In this solution of the problem we use the toolset provided by Ocamlnet. It includes a mature and quite efficient implementation of SunRPC we'll use for interprocess communication. Furthermore, there is Netplex for creating and managing multi-process servers. The plan is to create an RPC service for multiplying matrices that can take advantage of several cores and that can even run in a compute cluster.

The Netplex/SunRPC combination is quite powerful. Basically, a SunRPC server accepts TCP connections, and executes the incoming RPC calls. With our tools we can choose whether we want to have a single process that processes all connections, or whether we want to create new processes for every connection. Obviously, the latter is the way to go for doing the hard computation work, because O'Caml allows us only to take advantage of several cores by running the code in different processes. The single process choice is also useful, namely for controlling the computation, i.e. for synchronization. In this example we'll use both types of process management.

SunRPC is a quite aged standard for doing remote procedure calls. RPC is typed message passing, that means we cannot only pass strings from one process to the other, but values of all types of the interface definition language. In SunRPC we have ints, floats, strings, arrays, options, records ("structs"), and variants ("unions"). Furthermore, RPCs are usually "two-way" messages: Input messages are always replied with output messages.

The components

We have two components. One is called the "controller" and manages the work to do. Actually, the controller defines the outer loops of the algorithm. Furthermore, there is the "worker" component. The worker can be instantiated several times (and runs then in several processes). It implements the inner loop of the algorithm that runs in parallel.

The general idea is that the controller triggers the workers when a new multiplication is to be done, and that the workers are themselves repsonsible for getting the input data, and for getting the tasks to execute. In the SunRPC IDL this looks like:

program Controller {
    version V1 {
	void ping(void) = 0;

	dim get_dim(which) = 1;
	/* Workers can call this proc to get the dimension of the matrix */

	row get_row(which,int) = 2;
	/* Workers can call this proc to get a row of the matrix. The int
           is the row number, 0..rows-1

	jobs pull_jobs(int) = 3;
	/* The controller maintains a queue of jobs. This proc pulls a list
           of jobs from this queue. The int is the requested number.

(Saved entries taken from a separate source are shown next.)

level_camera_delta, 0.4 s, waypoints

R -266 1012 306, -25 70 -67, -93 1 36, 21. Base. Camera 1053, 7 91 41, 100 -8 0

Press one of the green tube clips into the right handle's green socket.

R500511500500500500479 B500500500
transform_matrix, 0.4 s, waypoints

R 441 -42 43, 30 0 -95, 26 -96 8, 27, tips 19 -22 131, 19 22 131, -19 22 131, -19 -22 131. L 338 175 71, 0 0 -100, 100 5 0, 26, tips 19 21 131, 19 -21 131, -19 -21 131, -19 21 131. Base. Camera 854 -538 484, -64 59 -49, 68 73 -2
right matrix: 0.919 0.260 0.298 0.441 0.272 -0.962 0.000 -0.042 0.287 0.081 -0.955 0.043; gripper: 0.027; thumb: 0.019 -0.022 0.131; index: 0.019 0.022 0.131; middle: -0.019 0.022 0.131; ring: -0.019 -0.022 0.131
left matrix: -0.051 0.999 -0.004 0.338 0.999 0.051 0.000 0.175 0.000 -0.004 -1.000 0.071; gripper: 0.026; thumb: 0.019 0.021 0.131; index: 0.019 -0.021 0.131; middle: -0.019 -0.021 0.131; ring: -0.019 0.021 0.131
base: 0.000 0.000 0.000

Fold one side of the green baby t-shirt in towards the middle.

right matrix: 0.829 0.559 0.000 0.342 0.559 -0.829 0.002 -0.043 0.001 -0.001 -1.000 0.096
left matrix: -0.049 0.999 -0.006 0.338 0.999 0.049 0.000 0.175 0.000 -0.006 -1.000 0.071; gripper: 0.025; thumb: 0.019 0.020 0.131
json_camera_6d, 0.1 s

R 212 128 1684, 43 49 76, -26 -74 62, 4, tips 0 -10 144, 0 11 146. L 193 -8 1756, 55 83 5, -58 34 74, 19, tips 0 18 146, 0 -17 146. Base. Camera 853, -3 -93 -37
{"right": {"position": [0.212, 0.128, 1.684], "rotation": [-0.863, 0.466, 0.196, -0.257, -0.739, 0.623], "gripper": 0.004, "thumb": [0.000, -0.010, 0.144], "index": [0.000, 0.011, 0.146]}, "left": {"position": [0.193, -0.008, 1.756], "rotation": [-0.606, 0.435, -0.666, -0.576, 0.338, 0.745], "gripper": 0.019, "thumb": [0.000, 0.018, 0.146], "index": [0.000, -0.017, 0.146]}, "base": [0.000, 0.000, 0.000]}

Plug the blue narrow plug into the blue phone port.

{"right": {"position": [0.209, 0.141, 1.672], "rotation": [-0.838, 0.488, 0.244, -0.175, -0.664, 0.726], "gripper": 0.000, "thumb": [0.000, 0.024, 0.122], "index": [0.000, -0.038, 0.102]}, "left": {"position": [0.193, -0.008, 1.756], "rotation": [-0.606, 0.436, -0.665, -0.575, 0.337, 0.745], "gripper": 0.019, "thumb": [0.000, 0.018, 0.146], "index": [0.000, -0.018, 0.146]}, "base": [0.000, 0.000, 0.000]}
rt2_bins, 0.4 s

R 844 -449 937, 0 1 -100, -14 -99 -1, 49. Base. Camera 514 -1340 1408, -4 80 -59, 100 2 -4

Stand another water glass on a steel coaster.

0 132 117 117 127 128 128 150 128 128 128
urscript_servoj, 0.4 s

	void put_results(results) = 4;
	/* Put results into the result matrix. */
    } = 1;
} = 2;

program Worker {
    version V1 {
	void ping(void) = 0;

	void run(void) = 1;
	/* The controller calls this proc to initiate the action in the worker.
           When it returns, it is assumed that the worker is completely
           finished with everything.
    } = 1;
} = 3;
(There is also a program Multiplier with program number 1 we'll show later.)

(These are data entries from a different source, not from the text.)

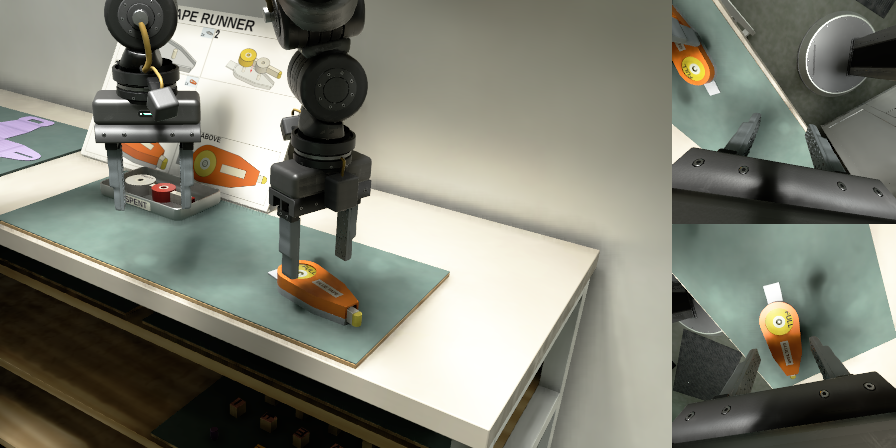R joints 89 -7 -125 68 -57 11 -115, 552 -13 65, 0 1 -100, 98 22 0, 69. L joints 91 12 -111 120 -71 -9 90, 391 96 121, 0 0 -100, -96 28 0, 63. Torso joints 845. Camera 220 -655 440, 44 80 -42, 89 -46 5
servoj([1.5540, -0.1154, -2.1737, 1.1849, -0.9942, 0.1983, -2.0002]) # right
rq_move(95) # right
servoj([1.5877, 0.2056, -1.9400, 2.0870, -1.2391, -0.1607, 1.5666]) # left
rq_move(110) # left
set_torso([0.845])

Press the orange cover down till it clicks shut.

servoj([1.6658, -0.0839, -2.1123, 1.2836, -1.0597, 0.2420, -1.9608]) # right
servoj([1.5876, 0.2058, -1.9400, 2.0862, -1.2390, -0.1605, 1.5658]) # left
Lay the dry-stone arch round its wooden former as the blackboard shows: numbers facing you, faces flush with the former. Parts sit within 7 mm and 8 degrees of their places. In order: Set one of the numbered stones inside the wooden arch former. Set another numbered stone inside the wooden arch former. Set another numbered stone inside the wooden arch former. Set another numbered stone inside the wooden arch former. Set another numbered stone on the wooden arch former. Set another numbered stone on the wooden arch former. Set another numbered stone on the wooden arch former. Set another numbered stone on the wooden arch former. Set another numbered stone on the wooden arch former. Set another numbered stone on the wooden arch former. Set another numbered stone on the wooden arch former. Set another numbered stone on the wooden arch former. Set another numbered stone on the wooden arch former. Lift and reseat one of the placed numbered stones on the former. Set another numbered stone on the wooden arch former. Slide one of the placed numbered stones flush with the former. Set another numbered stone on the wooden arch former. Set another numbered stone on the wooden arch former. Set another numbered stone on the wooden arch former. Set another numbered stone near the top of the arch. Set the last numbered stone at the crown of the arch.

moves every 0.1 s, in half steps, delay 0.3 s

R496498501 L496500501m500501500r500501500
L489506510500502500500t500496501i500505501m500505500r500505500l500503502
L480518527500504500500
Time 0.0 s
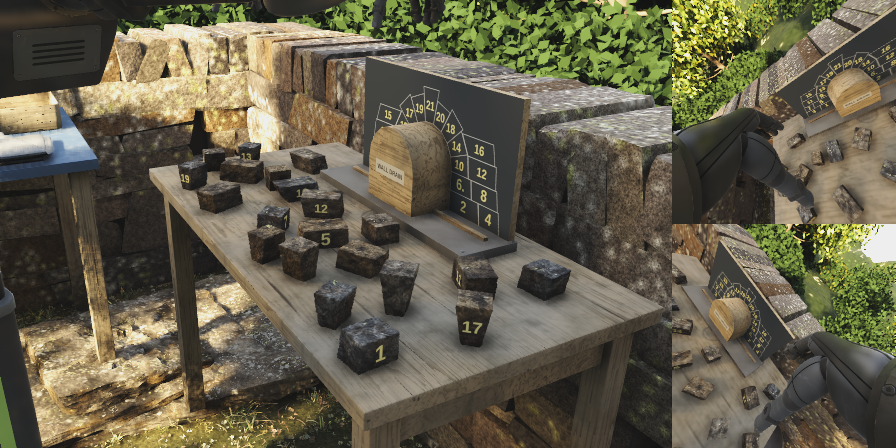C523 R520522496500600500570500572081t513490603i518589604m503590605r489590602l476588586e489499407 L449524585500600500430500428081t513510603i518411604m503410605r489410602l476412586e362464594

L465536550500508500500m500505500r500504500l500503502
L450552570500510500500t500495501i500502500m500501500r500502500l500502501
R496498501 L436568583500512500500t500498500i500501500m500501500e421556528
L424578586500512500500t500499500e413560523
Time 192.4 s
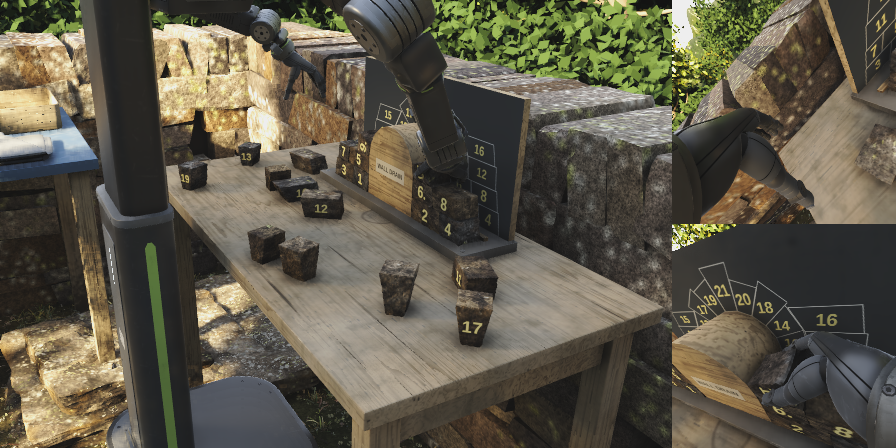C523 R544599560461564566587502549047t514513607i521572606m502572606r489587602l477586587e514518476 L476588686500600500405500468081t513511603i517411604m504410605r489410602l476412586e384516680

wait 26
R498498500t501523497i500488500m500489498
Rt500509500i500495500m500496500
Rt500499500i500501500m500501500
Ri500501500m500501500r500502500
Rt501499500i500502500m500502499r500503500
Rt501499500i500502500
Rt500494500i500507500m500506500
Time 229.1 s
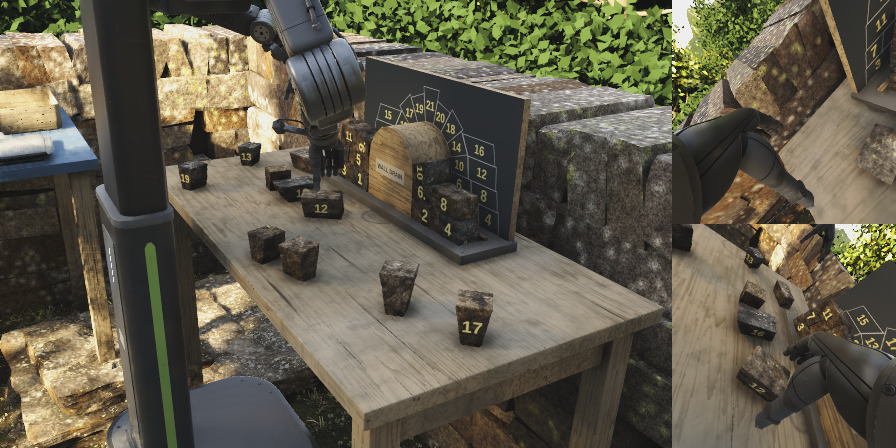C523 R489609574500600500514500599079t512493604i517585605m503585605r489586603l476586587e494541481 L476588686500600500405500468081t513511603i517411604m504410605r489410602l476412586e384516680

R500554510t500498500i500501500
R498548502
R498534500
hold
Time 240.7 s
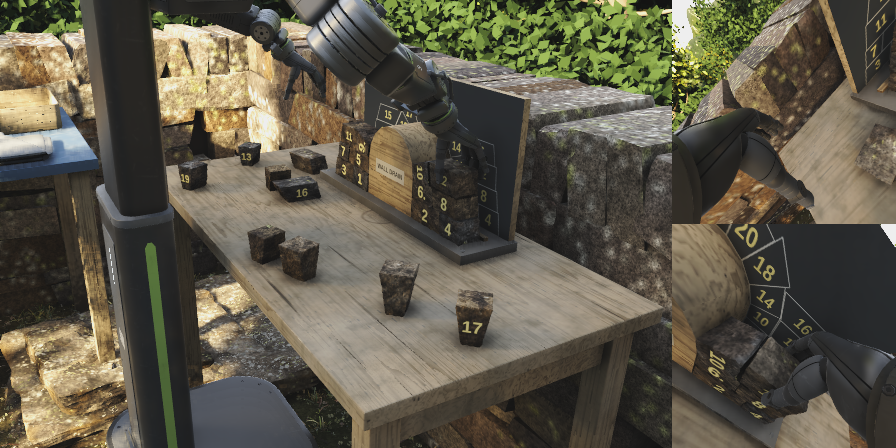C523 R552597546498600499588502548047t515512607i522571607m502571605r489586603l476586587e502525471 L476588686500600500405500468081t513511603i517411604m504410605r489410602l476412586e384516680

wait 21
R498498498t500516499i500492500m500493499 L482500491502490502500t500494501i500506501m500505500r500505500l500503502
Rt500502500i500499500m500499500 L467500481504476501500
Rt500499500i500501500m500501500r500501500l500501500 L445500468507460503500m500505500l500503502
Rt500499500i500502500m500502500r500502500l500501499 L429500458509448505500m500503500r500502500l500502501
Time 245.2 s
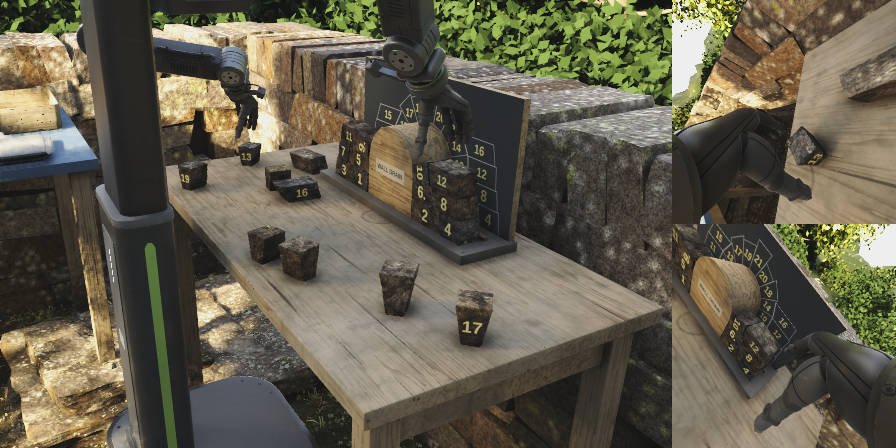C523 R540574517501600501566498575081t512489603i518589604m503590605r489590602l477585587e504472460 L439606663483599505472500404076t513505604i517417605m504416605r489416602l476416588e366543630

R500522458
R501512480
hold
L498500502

These are the procedures the two components expose. When a multplication is to be done, the order of actions is as follows:

  1. We assume the controller has the input data. The controller calls the "run" RPC of all workers to trigger them.
  2. The workers now fetch the input data from the controller by calling "get_dim" and then "get_row" until they have all input values.
  3. The workers now run jobs from the controller by repeatedly calling "pull_jobs", then executing the jobs, and finally transmitting the results back to the controller by invoking "put_results". The workers can pull several jobs at one, and they can put several results at once. This reduces the relative costs of the RPC overhead per job.
  4. The workers are done when there are no more jobs, i.e. the list of jobs pulled from the controller is empty. Now they can pass back the result message of "run" to the controller.
Note that the controller must be able to do several things in an overlapped way: After it has sent the input messages to the "run" RPC of the workers it must be responsive and accept incoming RPC calls from the workers. Finally it must wait until all result messages from the "run" RPCs have arrived. Ocamlnet's RPC implementation supports such overlapped RPC execution. (Note that Sun's original implementation does not support this!)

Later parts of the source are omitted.